3) Vous souvenez-vous d’un moment ou d’un événement en particulier qui vous a profondément marquée?

Ma première assemblée générale des Fédérations juives, qui a eu lieu à Miami, fut une révélation pour moi. Des centaines de Juifs, professionnels et bénévoles, sont venus de partout au monde pour parler d'un seul sujet : le peuple juif dans la diaspora et en Israël. Ce fut l’un des moments de ma vie qui m'ont le plus profondément marquée. De temps à autre, c'est là que je vais me ressourcer, car cette assemblée a lieu chaque année.
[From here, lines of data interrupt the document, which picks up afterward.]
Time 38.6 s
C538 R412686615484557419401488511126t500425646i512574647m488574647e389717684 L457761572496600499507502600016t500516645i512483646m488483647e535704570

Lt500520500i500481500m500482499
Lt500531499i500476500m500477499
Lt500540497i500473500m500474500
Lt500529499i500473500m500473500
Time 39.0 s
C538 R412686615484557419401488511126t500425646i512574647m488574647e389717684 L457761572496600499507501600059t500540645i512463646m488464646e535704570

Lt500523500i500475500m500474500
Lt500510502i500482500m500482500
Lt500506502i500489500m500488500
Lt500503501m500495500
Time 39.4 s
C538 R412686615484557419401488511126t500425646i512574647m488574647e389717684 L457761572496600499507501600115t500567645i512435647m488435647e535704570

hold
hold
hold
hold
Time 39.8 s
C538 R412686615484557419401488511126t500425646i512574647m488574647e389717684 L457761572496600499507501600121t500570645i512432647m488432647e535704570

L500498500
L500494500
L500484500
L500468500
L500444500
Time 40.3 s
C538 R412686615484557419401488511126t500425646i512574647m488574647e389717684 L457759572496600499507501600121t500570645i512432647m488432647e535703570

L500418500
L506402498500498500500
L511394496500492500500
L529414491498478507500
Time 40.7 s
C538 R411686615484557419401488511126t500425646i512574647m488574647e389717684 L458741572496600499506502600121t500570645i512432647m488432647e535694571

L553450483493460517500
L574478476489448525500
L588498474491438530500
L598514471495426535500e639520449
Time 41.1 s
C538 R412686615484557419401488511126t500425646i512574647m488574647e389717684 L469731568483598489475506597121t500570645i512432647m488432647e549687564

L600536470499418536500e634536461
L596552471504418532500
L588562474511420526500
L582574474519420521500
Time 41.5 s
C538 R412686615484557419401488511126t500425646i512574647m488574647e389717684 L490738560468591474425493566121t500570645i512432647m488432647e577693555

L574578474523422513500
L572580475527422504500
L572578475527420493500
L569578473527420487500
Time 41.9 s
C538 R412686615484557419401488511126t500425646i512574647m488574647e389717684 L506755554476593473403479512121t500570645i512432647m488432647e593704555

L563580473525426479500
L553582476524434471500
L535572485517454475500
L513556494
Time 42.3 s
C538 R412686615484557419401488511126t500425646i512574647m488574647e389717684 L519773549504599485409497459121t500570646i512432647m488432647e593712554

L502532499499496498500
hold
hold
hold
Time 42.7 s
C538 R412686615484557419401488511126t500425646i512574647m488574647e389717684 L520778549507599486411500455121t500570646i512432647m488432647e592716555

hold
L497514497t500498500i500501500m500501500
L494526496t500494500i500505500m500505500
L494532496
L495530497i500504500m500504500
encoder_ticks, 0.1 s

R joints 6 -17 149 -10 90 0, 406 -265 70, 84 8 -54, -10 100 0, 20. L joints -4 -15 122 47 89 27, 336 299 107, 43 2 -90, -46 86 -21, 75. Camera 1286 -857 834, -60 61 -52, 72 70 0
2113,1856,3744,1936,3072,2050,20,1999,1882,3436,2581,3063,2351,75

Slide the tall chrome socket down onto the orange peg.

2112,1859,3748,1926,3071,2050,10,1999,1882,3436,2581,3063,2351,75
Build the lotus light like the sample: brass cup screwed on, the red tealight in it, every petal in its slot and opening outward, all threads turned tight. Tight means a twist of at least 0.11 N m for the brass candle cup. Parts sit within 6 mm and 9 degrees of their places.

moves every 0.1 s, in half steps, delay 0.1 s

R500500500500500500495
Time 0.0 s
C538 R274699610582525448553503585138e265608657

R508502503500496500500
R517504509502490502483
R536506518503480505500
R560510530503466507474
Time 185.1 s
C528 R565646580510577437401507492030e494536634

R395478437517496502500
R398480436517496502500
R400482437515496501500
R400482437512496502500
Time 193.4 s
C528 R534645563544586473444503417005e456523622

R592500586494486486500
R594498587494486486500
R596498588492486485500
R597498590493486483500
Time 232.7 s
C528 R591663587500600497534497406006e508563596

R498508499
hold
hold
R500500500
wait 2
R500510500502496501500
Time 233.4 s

4 ) Quel conseil donneriez-vous à une jeune femme souhaitant suivre vos traces dans le domaine de la philanthropie?

Le travail bénévole est la meilleure source de satisfaction qui soit. Aucun salaire, aussi haut soit-il, ne pourra vous apporter une telle satisfaction. L'expérience m'a appris que plus on travaille, plus on trouve du temps pour travailler. Je travaillais à plein temps, avec trois adolescentes à la maison, et je trouvais du temps pour faire du bénévolat. Maintenant, mes trois filles sont devenues des adultes et je suis à la retraite. Faire du travail bénévole est l’une de mes plus grandes joies dans la vie.

Si je peux me permettre de donner un conseil à une jeune femme, je luis dirais de s'engager d'abord, un peu ou beaucoup, selon ses disponibilités, puis de s'engager à fond et d'aller vers le domaine philanthropique qui la rendra heureuse.

5) Quel héritage désirez-vous transmettre?

J'espère que mes enfants, mes petits-enfants et leurs multiples cousins suivront un jour mes pas (certains ont déjà commencé) pour le bien-être de notre monde.